It might seem strange, but sitting down with a good book can be just as exciting as a nigh outPexels

I’ve been at Cambridge for a while now, and in all that time, I’ve never been clubbing. Well, not unless you count the LGBT+ May Ball in first year, which I guess was similar, except it started and finished considerably earlier than the average club and featured a room full of queer people singing along to Taylor Swift and Queen – though from what I’ve heard, perhaps that isn’t so atypical of the Cambridge scene.

Nor do I think clubbing is going to feature in the remaining year and a half I have left of university, because frankly, it sounds like my worst nightmare. My anxiety is triggered by bright lights, crowds, and loud noises, among other things – all of which clubs have in abundance. My physical health problems make it difficult for me to stand for any period of time without suffering severe pain and fatigue, and I also have a habit of injuring myself while standing still. I’m asexual and aromantic and am interested in neither hook-ups nor relationships, so that side of things doesn’t draw me to clubs, either.

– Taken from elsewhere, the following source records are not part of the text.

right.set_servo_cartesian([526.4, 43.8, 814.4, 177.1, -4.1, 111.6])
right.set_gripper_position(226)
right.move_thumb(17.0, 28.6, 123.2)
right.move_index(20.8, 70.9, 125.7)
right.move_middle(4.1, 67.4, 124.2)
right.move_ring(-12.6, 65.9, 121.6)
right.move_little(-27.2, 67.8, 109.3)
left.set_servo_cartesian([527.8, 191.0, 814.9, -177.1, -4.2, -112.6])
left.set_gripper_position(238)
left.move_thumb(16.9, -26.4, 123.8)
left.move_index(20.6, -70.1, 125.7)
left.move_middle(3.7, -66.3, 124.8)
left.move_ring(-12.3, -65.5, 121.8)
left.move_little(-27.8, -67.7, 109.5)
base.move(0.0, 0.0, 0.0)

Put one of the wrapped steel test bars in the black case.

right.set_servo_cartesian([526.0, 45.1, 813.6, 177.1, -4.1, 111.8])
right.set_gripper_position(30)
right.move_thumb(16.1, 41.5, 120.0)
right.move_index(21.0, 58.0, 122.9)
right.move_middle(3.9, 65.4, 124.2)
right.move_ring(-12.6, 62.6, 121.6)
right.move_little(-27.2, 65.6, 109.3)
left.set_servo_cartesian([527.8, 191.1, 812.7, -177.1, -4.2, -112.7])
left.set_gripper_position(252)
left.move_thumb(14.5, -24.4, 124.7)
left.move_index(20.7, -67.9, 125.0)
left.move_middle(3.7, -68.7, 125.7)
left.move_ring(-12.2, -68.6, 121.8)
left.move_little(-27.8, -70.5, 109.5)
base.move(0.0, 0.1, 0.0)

“My anxiety is triggered by bright lights, crowds, and loud noises, among other things – all of which clubs have in abundance”

Oh, and I don’t drink. This is partly a choice, and partly because I spent the last few years on too many medications for it to seem sensible. Even though I’m no longer on meds, I think my body’s got enough to deal with without adding alcohol on top, especially because, as a coeliac, I’d have to check the ingredients of literally every drink to make sure it didn’t contain gluten, which just sounds like way too much hard work to me.

Every now and again, I wonder if I’m missing out: on a social life, on a bonding experience (whether because it was great or because it was awful but shared), on a way to relax away from essays, on something quintessential about university life. Then I think about it some more, and I realise that I’m not.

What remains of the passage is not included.